THE world is bracing itself to counter the impact of the coronavirus contagion and Pakistan is no different. According to the United Nations, Pakistan could be one of the countries that will likely be struck hardest by the economic fallout of the virus pandemic.

The government has projected the Covid-19 economic losses to be in the range of Rs2 trillion to Rs2.5tr and job losses are estimated to be 12 million to 18.5m. The nation’s GDP growth is estimated to contract – for the first time in 68 years – by at least 1.5 per cent and fiscal deficit to shoot up to 9.2pc or above this financial year. The long-term job losses are estimated to be up to six million with temporary unemployment to be about 12.5m owing to the virus lockdown.

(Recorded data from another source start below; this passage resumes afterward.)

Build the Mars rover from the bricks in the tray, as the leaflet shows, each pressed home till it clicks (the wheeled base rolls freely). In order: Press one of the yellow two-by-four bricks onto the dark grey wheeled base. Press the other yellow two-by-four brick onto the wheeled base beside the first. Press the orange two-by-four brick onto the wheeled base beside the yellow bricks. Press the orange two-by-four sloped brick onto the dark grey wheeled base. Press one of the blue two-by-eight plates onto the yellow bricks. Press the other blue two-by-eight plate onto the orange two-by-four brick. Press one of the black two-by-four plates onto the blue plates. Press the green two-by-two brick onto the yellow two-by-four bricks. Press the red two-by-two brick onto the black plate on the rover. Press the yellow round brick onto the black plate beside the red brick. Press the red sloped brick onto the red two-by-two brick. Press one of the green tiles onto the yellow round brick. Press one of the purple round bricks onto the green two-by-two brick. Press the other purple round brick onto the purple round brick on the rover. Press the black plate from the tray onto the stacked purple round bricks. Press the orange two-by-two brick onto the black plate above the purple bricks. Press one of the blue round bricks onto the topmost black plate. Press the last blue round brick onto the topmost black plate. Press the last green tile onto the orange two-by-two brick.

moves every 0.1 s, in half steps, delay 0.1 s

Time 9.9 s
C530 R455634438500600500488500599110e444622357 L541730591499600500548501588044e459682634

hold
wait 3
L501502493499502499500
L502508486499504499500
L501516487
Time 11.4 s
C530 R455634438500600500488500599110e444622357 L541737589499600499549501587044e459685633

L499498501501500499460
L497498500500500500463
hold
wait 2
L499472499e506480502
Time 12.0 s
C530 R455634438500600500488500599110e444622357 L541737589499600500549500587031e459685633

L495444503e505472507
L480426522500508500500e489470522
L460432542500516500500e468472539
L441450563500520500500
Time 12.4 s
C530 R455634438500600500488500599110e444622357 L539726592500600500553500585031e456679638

GDP is likely to modestly recover by 2pc in the next financial year, says the State Bank of Pakistan (SBP). The public debt is expected to increase from 85pc to around 90pc of GDP at the end of this year, reversing the progress made earlier to contain it under the painful reforms dictated by the International Monetary Fund (IMF). The Fund, however, says the public debt will subsequently drop gradually over the next five years.

The government has partially reopened the economy in addition to implementing a raft of measures to support businesses and transfer cash into the hands of the 12m poor across the country. Besides, it has given a generous relief package for the construction industry to revive some growth and save millions of low-paid, temporary jobs. The fiscal and policy measures announced will cost an additional Rs500bn over a period of several months.

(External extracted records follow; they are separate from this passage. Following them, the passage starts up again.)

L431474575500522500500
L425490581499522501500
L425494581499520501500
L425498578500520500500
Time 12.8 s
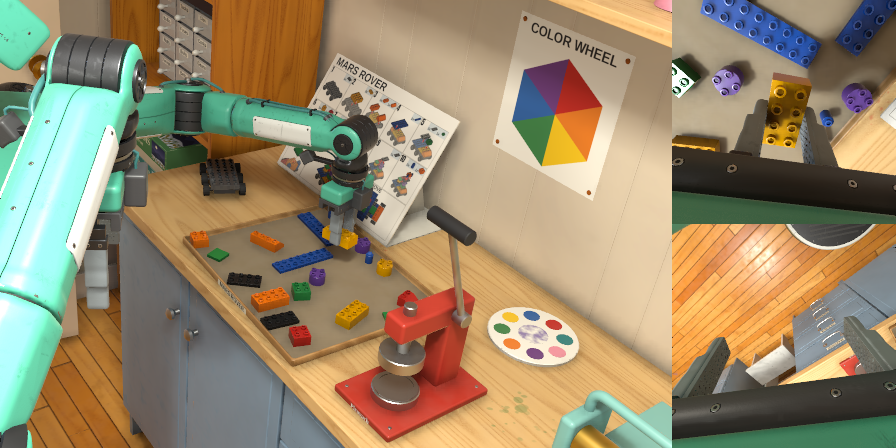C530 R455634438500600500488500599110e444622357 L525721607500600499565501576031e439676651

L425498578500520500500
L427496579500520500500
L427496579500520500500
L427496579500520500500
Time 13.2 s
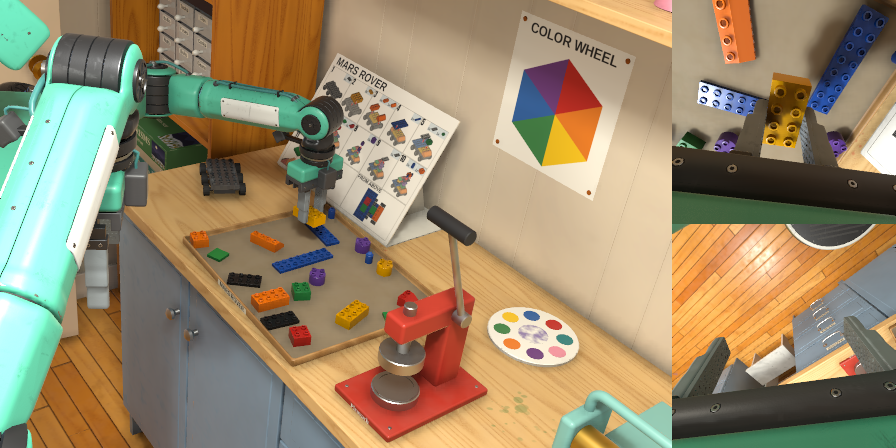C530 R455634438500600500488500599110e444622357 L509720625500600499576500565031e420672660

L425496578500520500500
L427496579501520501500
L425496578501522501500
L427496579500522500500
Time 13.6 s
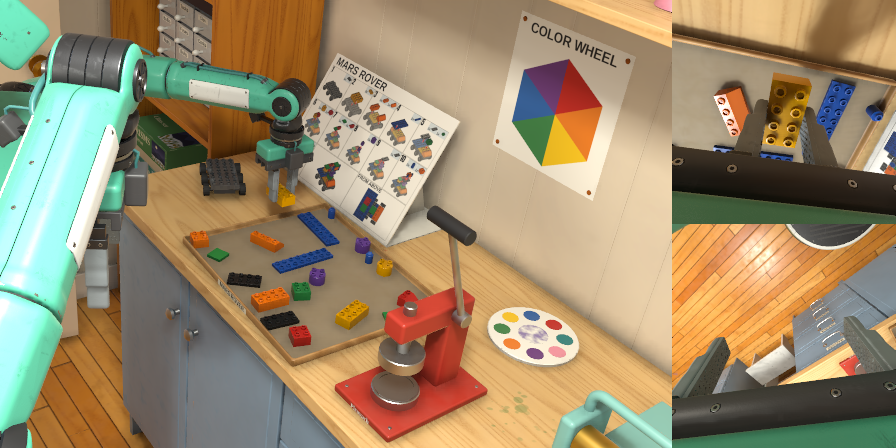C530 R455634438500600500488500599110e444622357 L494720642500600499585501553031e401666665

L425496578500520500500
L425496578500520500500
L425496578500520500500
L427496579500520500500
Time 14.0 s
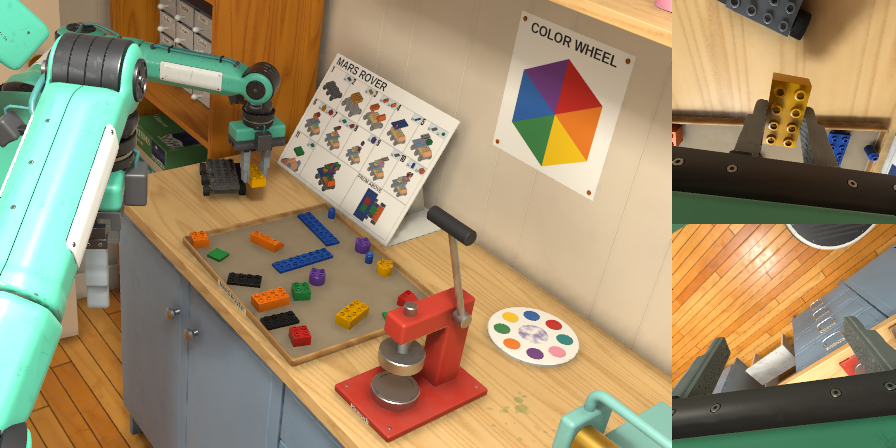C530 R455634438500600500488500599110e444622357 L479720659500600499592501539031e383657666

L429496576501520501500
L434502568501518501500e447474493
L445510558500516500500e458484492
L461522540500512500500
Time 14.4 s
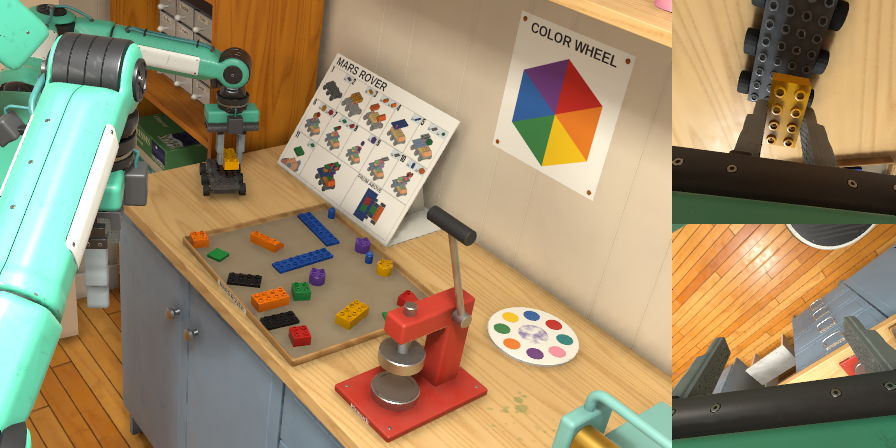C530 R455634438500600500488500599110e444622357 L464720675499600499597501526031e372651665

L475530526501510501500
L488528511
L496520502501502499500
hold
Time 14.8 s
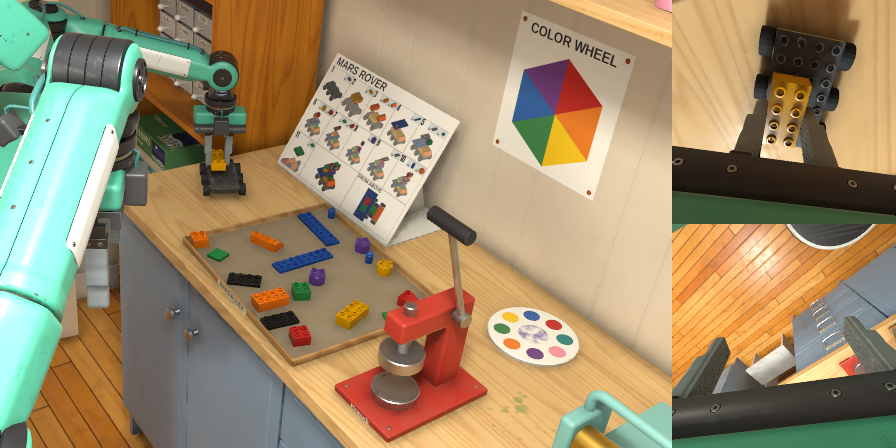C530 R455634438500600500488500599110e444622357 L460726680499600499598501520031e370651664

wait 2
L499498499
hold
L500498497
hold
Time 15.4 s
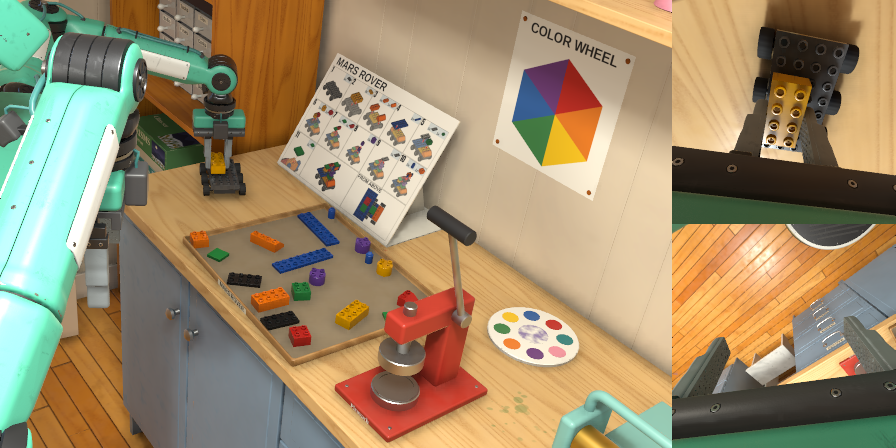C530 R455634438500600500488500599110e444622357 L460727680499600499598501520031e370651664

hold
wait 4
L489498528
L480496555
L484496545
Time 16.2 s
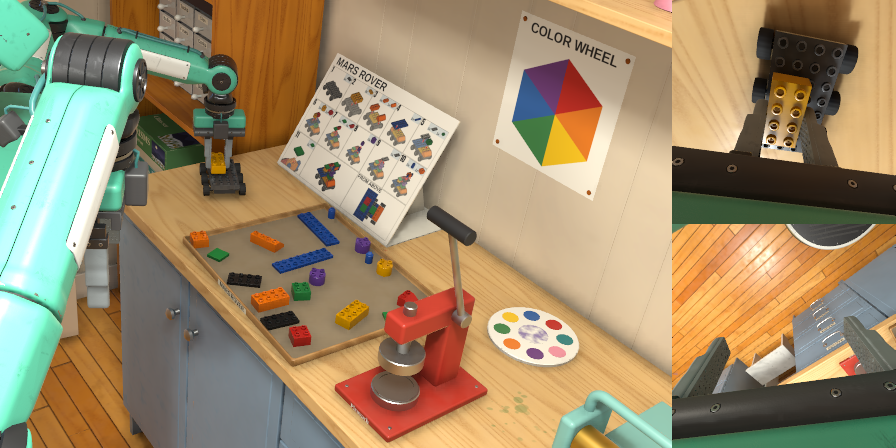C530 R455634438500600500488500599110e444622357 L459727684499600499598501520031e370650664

‘If the government doesn’t give us wage grants, every firm, small or large, will have to eventually lay off people; no company will borrow to pay its workers while losing money’

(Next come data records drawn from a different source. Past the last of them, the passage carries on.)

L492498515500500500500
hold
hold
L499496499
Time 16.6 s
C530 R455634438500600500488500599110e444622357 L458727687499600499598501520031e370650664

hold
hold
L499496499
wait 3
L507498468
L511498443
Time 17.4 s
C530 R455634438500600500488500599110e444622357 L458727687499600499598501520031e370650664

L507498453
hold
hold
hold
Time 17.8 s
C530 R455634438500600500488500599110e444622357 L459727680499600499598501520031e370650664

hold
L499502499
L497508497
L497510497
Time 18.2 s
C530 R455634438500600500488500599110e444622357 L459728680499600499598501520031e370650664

The SBP too has taken several liquidity management and regulatory initiatives to support government efforts, starting with a reduction of 4.25pc in its policy rate in one month. Other initiatives include the release of additional funds to the banks for lending, deferment of principal payments on outstanding loans, debt restructuring facility for businesses in trouble and an increase in the loan limit for the retail SMEs. It has also announced a concessionary, temporary refinance scheme for businesses that will not reduce their payroll during the lockdown period in order to protect jobs, as well as cheaper, long-term financing scheme for new investments in the industry.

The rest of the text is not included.